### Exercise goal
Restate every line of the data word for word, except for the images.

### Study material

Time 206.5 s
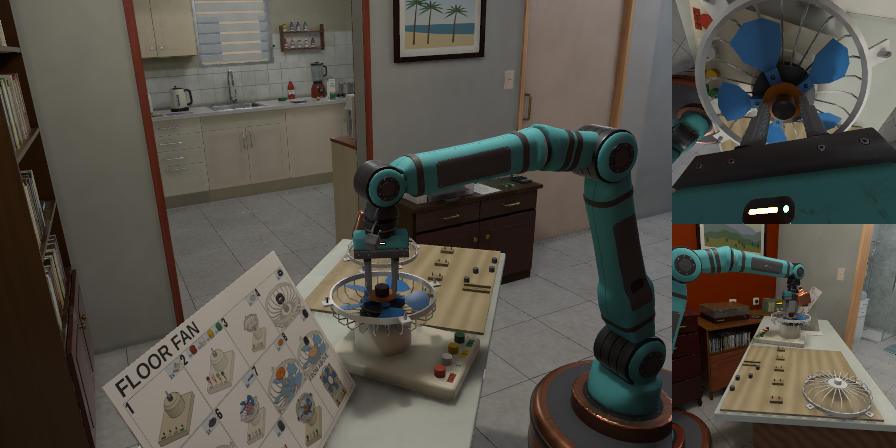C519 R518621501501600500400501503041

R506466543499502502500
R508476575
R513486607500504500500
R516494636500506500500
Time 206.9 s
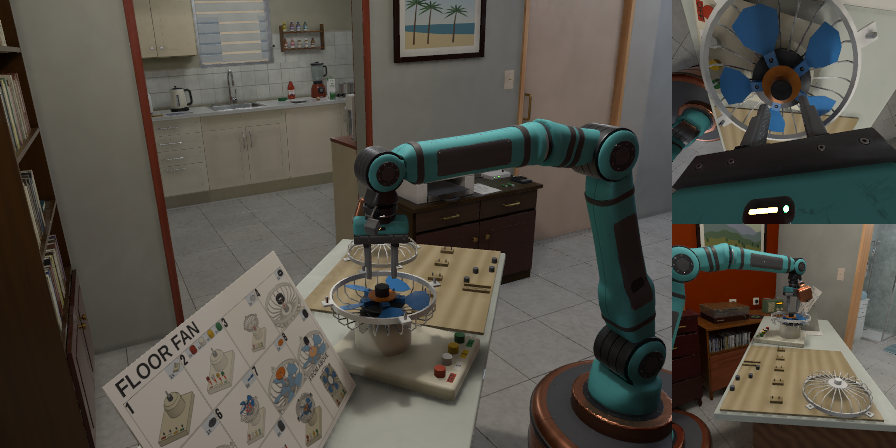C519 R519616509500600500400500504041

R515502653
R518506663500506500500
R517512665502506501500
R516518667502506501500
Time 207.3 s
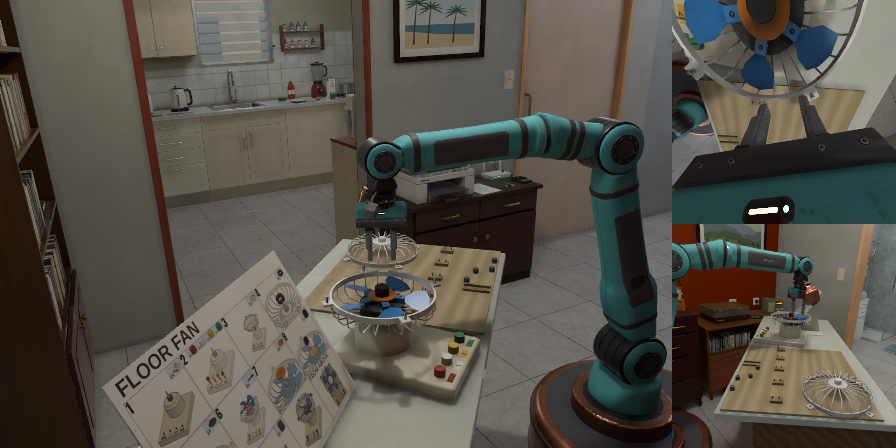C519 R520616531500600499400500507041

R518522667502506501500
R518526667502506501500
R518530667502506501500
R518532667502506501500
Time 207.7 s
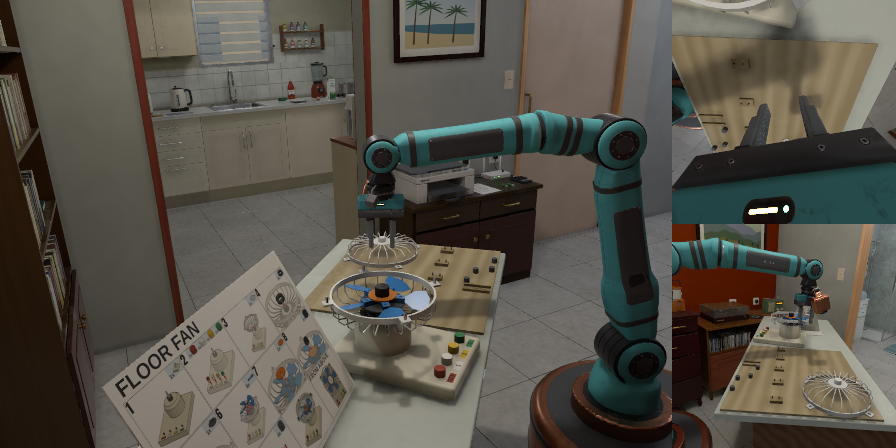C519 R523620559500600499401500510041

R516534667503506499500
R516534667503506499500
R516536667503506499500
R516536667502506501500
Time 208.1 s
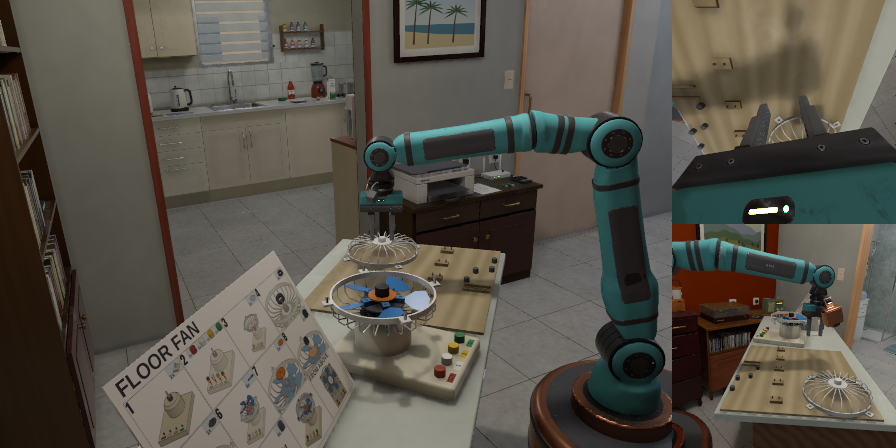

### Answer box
Time 206.5 s
C519 R518621501501600500400501503041

R506466543499502502500
R508476575
R513486607500504500500
R516494636500506500500
Time 206.9 s
C519 R519616509500600500400500504041

R515502653
R518506663500506500500
R517512665502506501500
R516518667502506501500
Time 207.3 s
C519 R520616531500600499400500507041

R518522667502506501500
R518526667502506501500
R518530667502506501500
R518532667502506501500
Time 207.7 s
C519 R523620559500600499401500510041

R516534667503506499500
R516534667503506499500
R516536667503506499500
R516536667502506501500
Time 208.1 s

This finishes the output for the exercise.